How not to annoy a journalist

Businessday.com.au

If the pen is mightier than the sword, it’s a good idea to keep journalists onside.

Knowing how to keep journalists happy is a very useful skill for any business owner.

But Alex Wake, a lecturer in the RMIT school of media and communication, says many small businesses simply don’t know how to handle the media.

They make common mistakes born of ignorance or anxiety that often earn the ire of journalists, she says.

Wake lists 10 things that annoy journos and editors.

Avoid them and you may have a successful working relationship with someone in the newsroom.

1. Repeatedly asking when a story will be published

Do not ring a journalist constantly asking for publication dates and details.

One Fairfax editor says this is her top annoyance.

“We don’t know,” she says. “It depends on what news is happening on any given day . . . I must get this 10 times a day and it just wastes my time.”

To stop yourself from badgering journalists, set up a Google Alert so you are immediately informed when your article has been published.

2. Confusing editorial with advertising

Requesting information to be published that makes a business look good is a huge no-no.

This often happens because businesses don’t understand how the media works and they see a phone call from a journalist as an opportunity for a free plug.

3. Asking to see copy before it’s published

An ethical journalist will never show you an article before it’s published.

Doing so would create pressure on the journalist to change the story to flatter someone, hide unpleasant truths or help push someone’s agenda.

4. No news sense

You may think you know news, but don’t try telling that to a journalist.

Journalists have a sharp news sense and understand what their readers, listeners or viewers want to know about. News is topical and often involves conflicting opinions and values. Journalists understand this and don’t appreciate being told how to do their job.

5. Time wasting

When a journalist approaches a business for a comment, some people dilly-dally about getting back to them with an answer.

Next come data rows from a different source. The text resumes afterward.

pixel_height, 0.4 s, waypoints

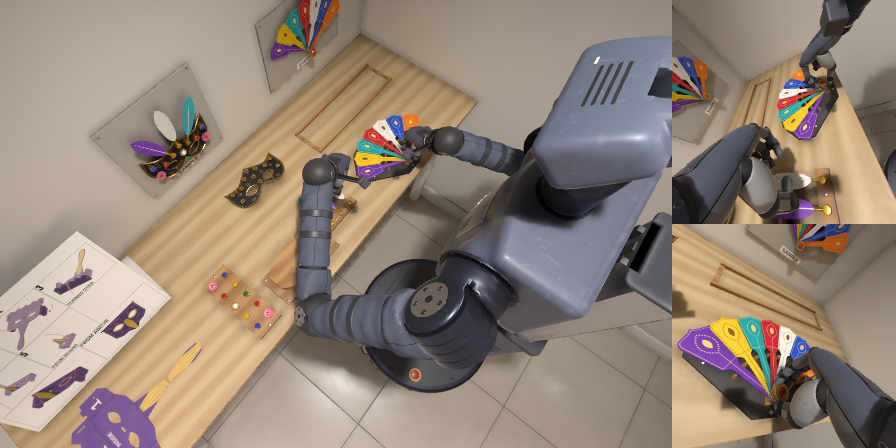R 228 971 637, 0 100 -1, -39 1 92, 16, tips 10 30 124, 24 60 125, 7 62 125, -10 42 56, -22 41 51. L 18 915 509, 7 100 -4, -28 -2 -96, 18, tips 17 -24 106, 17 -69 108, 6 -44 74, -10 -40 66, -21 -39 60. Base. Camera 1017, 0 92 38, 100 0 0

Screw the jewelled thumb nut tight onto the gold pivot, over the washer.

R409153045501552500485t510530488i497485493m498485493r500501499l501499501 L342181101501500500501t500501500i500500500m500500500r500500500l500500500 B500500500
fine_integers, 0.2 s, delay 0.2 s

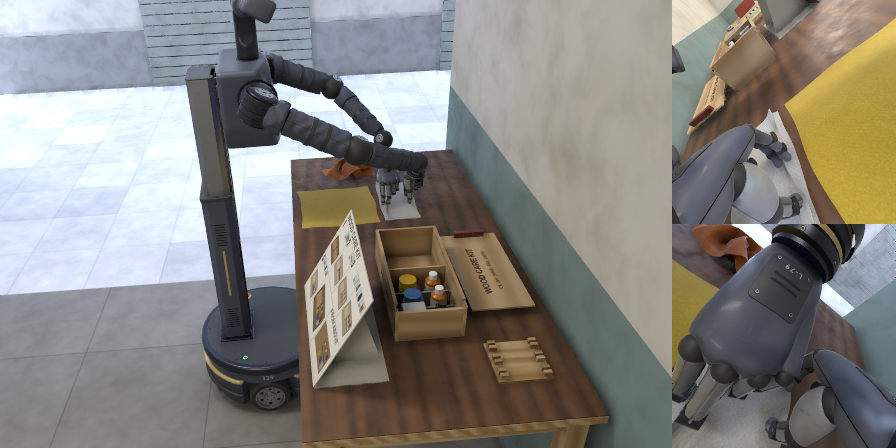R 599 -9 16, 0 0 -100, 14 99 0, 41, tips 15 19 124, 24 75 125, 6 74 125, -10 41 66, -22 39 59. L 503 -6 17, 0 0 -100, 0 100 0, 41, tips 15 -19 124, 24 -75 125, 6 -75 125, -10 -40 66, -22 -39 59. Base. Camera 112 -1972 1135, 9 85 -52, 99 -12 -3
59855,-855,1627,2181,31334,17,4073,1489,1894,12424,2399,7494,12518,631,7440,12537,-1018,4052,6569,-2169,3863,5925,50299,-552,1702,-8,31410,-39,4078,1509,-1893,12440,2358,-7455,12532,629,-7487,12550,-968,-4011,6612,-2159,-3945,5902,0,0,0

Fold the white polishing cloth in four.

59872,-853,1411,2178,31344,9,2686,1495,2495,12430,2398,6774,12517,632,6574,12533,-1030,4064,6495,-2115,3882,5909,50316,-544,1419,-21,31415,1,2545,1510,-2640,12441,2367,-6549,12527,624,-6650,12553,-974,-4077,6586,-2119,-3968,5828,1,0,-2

Their organisation doesn’t have any processes in place for dealing with the media and that’s really frustrating for journalists, especially if the comment is not for a hard-hitting investigative piece.

Often journalists are seeking a balancing opinion for their articles and need quotes from “both sides of the fence”.

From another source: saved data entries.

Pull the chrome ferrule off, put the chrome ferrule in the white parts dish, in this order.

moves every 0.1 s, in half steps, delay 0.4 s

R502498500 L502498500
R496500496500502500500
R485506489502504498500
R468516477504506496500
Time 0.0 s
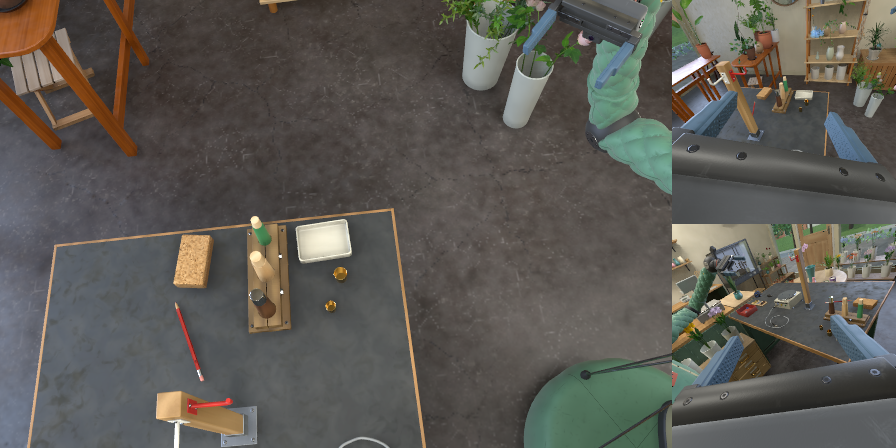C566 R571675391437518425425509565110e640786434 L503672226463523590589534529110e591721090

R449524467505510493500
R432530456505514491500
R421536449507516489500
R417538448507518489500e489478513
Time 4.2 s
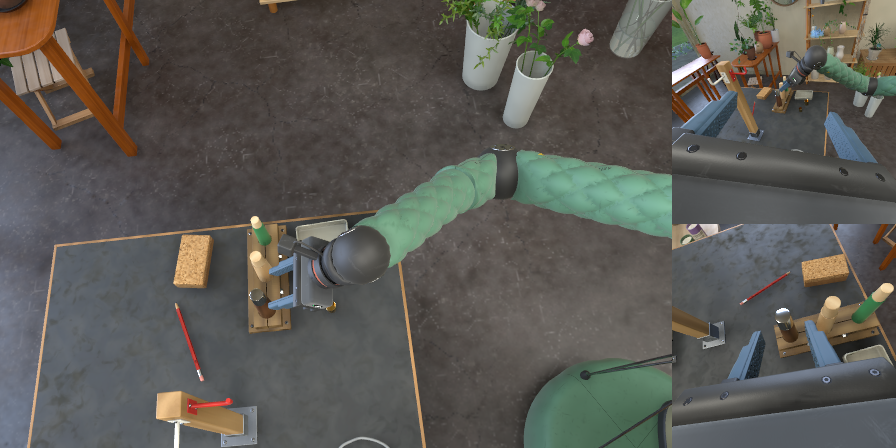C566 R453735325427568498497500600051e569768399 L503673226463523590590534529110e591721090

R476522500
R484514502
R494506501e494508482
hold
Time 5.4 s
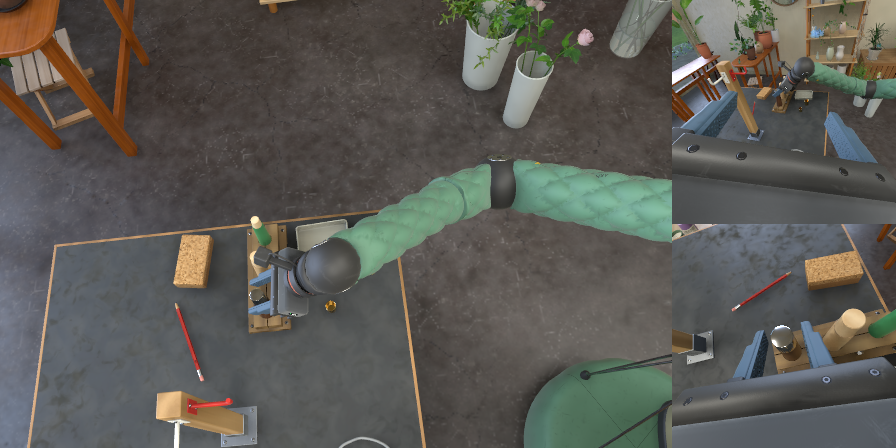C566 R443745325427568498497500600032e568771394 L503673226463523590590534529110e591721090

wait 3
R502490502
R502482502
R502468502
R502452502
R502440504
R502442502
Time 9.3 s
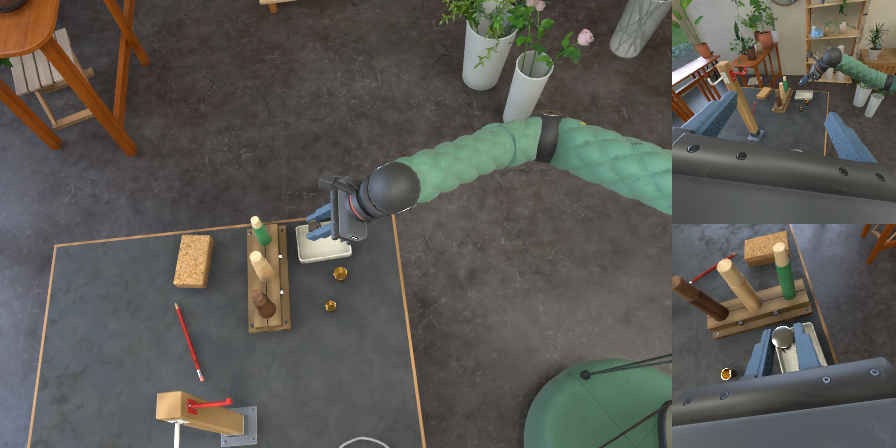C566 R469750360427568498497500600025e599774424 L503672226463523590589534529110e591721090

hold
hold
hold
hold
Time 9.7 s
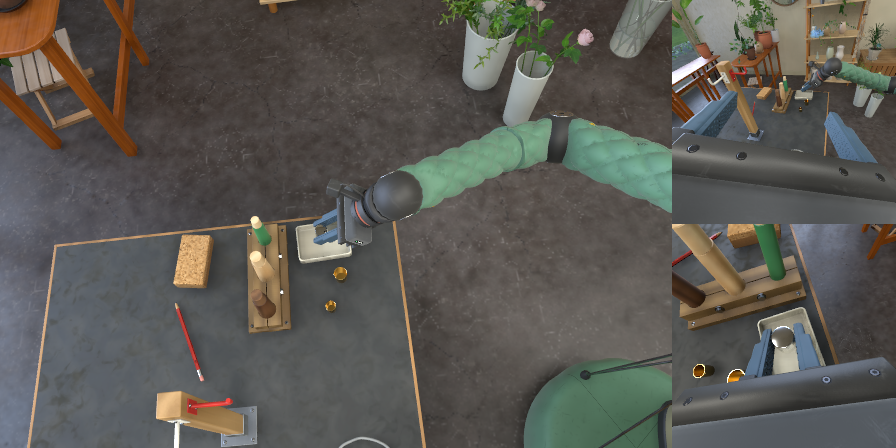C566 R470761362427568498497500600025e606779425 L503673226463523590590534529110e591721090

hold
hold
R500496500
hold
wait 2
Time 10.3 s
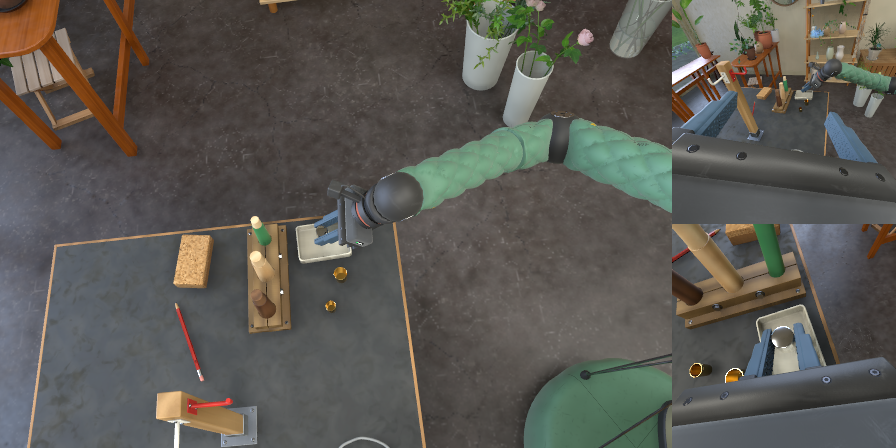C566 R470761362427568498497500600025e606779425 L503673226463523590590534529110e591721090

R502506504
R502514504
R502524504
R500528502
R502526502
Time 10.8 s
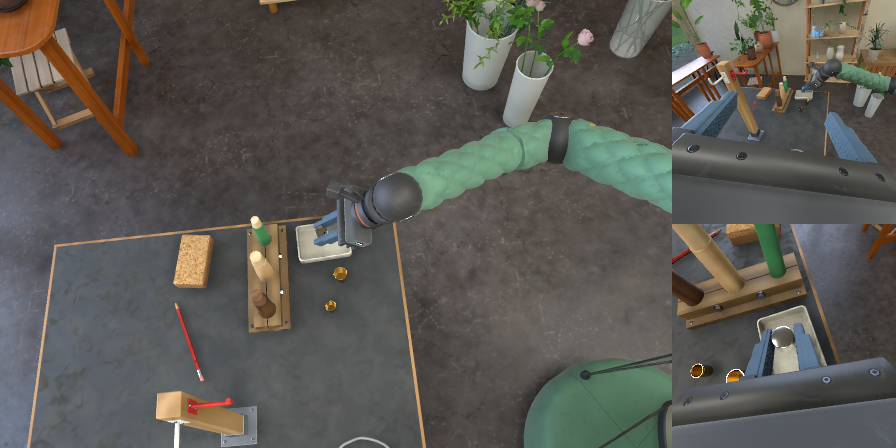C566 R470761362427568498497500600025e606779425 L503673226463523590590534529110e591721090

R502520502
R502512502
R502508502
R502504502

 For example, they may speak to a florist about what’s on offer on Mother’s Day and need to balance that with quotes from another source criticizing the commercialism of the day.

6. Disrespecting objectivity

Sometimes businesses don’t understand that a journalist’s role is to report impartially. Developing a good relationship with a journalist means accepting the good with the bad.

Today a journalist may seek your comments on a feel-good story but it doesn’t mean they will spare you the awkward questions about a negative issue next week.

7. Boring photos

Red-tape cutting, cheque handovers, turning the first sod. Boring!

Don’t expect photographers to be interested in “photo opportunities” that have been carefully constructed to push a corporate or government barrow.

8. Retractors

Journalists don’t mind you phoning them before deadline to fix any errors you may have contributed to in their story. In fact, they will thank you.

But retracting statements – particularly ones that are not controversial – drives them batty! Before picking up the phone to withdraw a comment, consider whether your vanity is taking over and if it’s really that important.

9. Empty promises

Don’t make a promise to get back to a journo with information and then never do it.

Journalists work against hard and fast deadlines, often with little time to arrange new sources of information if someone lets them down. No one is obliged to give interviews, but if you do, then follow through.

10. Headline complaints

Many people are unaware reporters don’t write headlines, captions or have a pivotal role in the placement of an article.

These jobs are commonly performed by subeditors who carefully edit articles for any inaccuracies, make decisions about article and image layout and craft headlines and captions.

Headlines are restricted by space but have to encapsulate the gist of a story. Of course, headlines cannot summarize entire articles and writing them takes great skill.

Unless the headline is grossly unfair, don’t complain about its witty take on an article or that it doesn’t tell both sides of the story. After all, the detail is in the article itself.